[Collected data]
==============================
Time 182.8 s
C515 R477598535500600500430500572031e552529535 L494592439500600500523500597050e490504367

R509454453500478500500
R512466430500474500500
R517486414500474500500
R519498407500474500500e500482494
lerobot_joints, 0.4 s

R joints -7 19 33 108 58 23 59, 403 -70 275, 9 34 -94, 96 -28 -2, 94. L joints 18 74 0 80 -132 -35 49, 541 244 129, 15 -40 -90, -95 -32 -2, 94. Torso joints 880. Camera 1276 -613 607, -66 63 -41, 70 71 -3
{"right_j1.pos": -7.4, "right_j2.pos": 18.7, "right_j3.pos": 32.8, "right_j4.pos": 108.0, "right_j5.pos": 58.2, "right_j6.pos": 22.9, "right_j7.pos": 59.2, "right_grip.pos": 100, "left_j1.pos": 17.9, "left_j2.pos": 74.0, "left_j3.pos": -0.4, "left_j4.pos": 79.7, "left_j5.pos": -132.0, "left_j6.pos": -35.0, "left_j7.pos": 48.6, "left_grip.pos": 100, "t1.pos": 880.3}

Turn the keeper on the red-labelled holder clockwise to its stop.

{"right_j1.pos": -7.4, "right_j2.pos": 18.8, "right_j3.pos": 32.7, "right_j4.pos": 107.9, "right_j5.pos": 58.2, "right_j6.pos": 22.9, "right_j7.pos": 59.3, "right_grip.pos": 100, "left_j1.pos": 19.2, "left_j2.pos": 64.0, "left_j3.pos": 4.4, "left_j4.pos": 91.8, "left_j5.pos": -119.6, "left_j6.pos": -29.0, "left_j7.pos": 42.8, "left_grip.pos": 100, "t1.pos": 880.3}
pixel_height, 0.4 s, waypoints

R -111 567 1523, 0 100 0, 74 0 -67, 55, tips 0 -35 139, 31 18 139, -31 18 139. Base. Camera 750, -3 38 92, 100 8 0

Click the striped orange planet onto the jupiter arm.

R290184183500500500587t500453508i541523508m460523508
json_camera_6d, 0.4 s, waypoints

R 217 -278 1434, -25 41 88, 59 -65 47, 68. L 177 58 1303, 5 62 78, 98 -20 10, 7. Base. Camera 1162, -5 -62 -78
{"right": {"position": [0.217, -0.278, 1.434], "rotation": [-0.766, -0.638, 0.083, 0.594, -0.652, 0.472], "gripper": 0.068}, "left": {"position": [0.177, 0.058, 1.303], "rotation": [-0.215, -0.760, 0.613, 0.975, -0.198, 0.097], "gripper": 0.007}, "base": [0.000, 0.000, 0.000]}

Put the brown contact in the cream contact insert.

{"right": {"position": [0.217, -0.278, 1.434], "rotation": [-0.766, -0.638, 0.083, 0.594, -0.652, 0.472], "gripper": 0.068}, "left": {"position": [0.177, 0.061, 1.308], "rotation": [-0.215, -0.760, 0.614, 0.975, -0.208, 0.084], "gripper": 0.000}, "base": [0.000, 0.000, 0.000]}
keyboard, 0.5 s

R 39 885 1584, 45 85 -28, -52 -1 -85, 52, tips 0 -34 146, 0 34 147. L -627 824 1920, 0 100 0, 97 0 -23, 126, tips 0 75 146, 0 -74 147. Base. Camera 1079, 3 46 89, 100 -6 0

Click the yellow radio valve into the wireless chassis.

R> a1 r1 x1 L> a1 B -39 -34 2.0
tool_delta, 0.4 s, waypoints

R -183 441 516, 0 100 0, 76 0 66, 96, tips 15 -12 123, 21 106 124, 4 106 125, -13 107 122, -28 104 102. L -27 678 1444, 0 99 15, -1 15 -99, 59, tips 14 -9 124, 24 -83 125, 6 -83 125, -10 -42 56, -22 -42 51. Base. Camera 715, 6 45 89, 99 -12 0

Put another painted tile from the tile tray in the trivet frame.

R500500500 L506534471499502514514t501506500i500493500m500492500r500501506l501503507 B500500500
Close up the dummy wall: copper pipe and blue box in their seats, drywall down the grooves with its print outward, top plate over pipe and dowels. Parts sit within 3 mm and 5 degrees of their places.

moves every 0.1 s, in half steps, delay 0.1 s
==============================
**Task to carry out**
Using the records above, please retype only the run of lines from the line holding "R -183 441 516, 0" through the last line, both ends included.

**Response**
R -183 441 516, 0 100 0, 76 0 66, 96, tips 15 -12 123, 21 106 124, 4 106 125, -13 107 122, -28 104 102. L -27 678 1444, 0 99 15, -1 15 -99, 59, tips 14 -9 124, 24 -83 125, 6 -83 125, -10 -42 56, -22 -42 51. Base. Camera 715, 6 45 89, 99 -12 0

Put another painted tile from the tile tray in the trivet frame.

R500500500 L506534471499502514514t501506500i500493500m500492500r500501506l501503507 B500500500
Close up the dummy wall: copper pipe and blue box in their seats, drywall down the grooves with its print outward, top plate over pipe and dowels. Parts sit within 3 mm and 5 degrees of their places.

moves every 0.1 s, in half steps, delay 0.1 s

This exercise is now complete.